When I first met you, I will admit I didn't like you. You stalked me at school—and honestly, if you wanted to know if I was the one who beat Dustin at Dig Dug, you could have asked instead of stalking me, you know. Not that hard. But when you invited me to come trick and treating and I got to know you better, I... I began to like you. You were nice, if a bit dorky and a dumbass, and I could see how much you loved Rowan when you talked about her. And even when you were hot and cold, I didn't know if I truly didn't like you, because you being an asshole didn't line up with how you were such a dork on Halloween, how you apologised and offered me a ride home, and when you and Lucas told me and Cami about the Upside Down, how serious you were and that had me think that maybe you were telling the truth, even if I was skeptical. Shows how much I know when I saw those monsters and you and Rowan use your powers for the first time.

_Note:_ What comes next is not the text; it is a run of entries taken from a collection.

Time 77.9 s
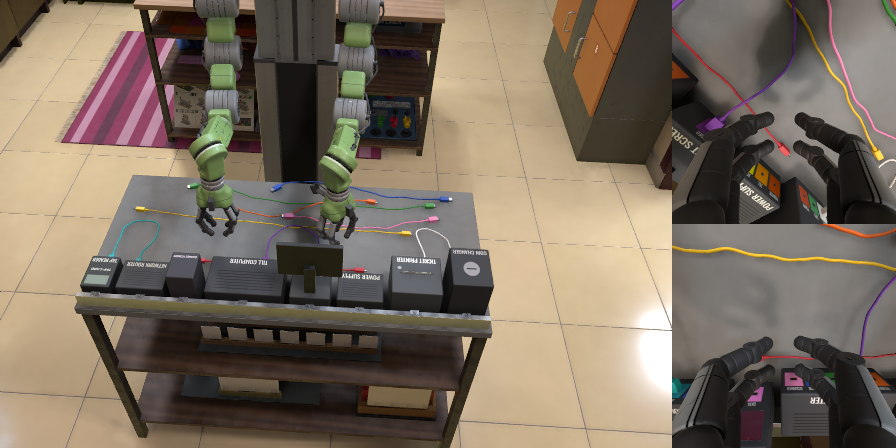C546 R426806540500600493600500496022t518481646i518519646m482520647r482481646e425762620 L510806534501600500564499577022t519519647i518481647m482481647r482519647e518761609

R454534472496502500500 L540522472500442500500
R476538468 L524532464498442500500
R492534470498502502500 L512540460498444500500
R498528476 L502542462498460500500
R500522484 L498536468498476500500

But I won't lie, when I saw that dead wolf, when you felt everyone in Hawkins Lab dying... I was scared. I was scared, and I hated myself for being scared, because you were still Al. You were still that dumbass of a dork I'd met, that in that car ride, I felt... I felt like we could be really good friends. That you'd become the brother I wished I had, like Rowan is the sister I wished I had, that you, Rowan and Aco... are the family I wished I had. And I... I almost lost you.
When the Mind Flayer... when it killed you and Billy, I was scared. I was so fucking scared because I thought I lost both of you in that night, and I had just... stood there, and watched, instead of rushing in and pulling you away. And even though you came back, I wish I could have still pulled you away, I wish I could have saved you just like I wish I could have saved Billy, like you saved El's life and my life. But that isn't what happened, and I'm happy that you came back, that you're not dead and I didn't lose you and that... that I'm not gonna lose my brother again.

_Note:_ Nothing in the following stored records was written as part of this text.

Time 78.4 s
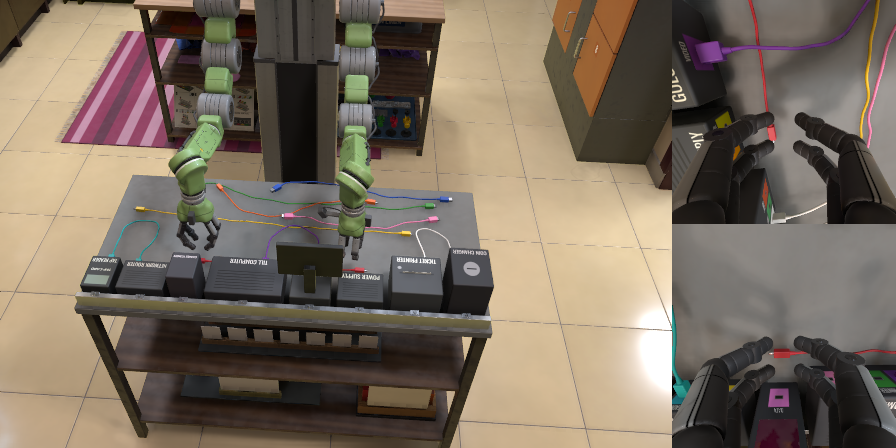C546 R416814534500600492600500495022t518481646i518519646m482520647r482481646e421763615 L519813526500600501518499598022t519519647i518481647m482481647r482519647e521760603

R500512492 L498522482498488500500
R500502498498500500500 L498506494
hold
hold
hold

Because you are—you're my brother, Al. It doesn't matter we're not related, you are my brother. You and Rowan are my siblings, the siblings I wished I had and I'm glad I got to have with you, that you guys and Aco are the family I... I always wanted to have. That... that I could have it with you guys. And I'm so happy—and grateful—that I did.
I hope Rowan finds a way to break this curse, I really, desperately hope she does, but I know it isn't possible—I think we both know it might be too late for me, if she did. I can feel that asshole's curse, I can hear that stupid clock. I don't know how much longer I have, or if I will be dead when she and Nancy, Robin and Valerie come back or when you read this letter, if I have the chance to live long enough to say goodbye, but if I can't, I'll say it here.